CONDITIONAL ROUTING ENHANCEMENTS FOR COMPLEX RECORD APPROVALS

ORACLE PRIMAVERA UNIFIER

DOWNLOAD THE PDF HERE

In Unifier, routing for each step provides for Single, Majority or Consensus options to progress a document. Options to pre-assign or select users at time of routing also provide some opportunity for simple routing requirements but have some limitations in real-world experience. This tip outlines a couple of these scenarios and their solutions.

 

Consider Scenario 1—different reviewers for each record

For Change Orders, there are two or three steps where multiple users are required to approve, but this list changes for each change order. In this scenario, the only option above is to manually route (pick) the users at each of these steps. A better solution would be to define these users in the upper form and use those values to filter the pre-assignment list. This way, the same list can be used and re-used for that record, but a different set of reviewers could apply to the next change order.

 

Consider Scenario 2—different reviewers and routing in order

Change Order final approval requires multiple recommendations followed by multiple approvers and these must all be routed in order. In this scenario, routing in order would require a separate step for each recommend/approve action because as one step all would receive simultaneously. Second, routing as separate steps might require routing back to a document control person to enter who the next recommend/approver would be. For this, the better solution would be again to define the list in the upper form and use the values to filter the pre-assignment at each step. This would eliminate the interim document control step between each and would better automate the routing.

 

Solutions

Different Reviewers by Record

  1. Create data elements to record the user name and login name.
    • You can also add data elements to determine if routing is required (yes/no) and then use this in a dynamic dataset to require entry.
  2. In the step for routing, select the GROUP where all reviewers are included then uses the “Additional Conditions” to filter the routing by the data element(s) (login name) from the upper form.
    • Repeat this for each step where this group gets routed—for example at initial review and final approval.
  3. Prior to routing, the data elements in #1 would be set to required (based on dynamic data set) so that routing would automatically flow to those parties.
  4. This eliminates the manual picking of names at each step (prone to error—“I missed one of the approvers”

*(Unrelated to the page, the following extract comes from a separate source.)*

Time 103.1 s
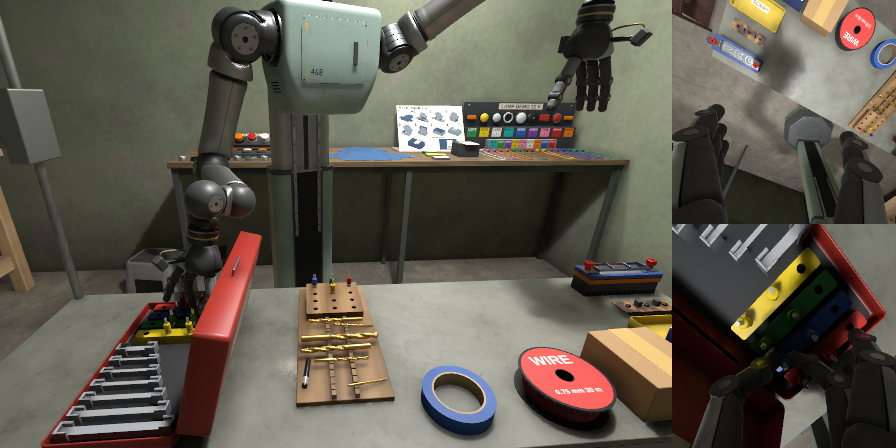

Routing Reviewers in Order

  1. Create data elements to record the user name and login name.
    • You can also add data elements to determine if routing is required (yes/no) and then use this in a dynamic dataset to require entry.
  2. Set up separate step for each reviewer and route them serially—in order.
  3. Select the GROUP where the reviewer is included then use the “Additional Conditions” to filter the routing by the data element(s) (login name) from the upper form.
    • Repeat this for each step.
  4. If the routing is static—always to 5 people in order—this is sufficient.
    • Note: You’ll want to make the data elements required at the appropriate step to make sure that they are filled in.
  5. If the routing varies—sometime to 3 people, sometimes to 5, you’ll need to build in conditional branching that bypasses the steps that are not required.
    • That way if the first three are filled in, it will skip the last two steps automatically.
  6. Doing this will route them in the order you defined in the upper form and will do this automatically without any intervention after sending.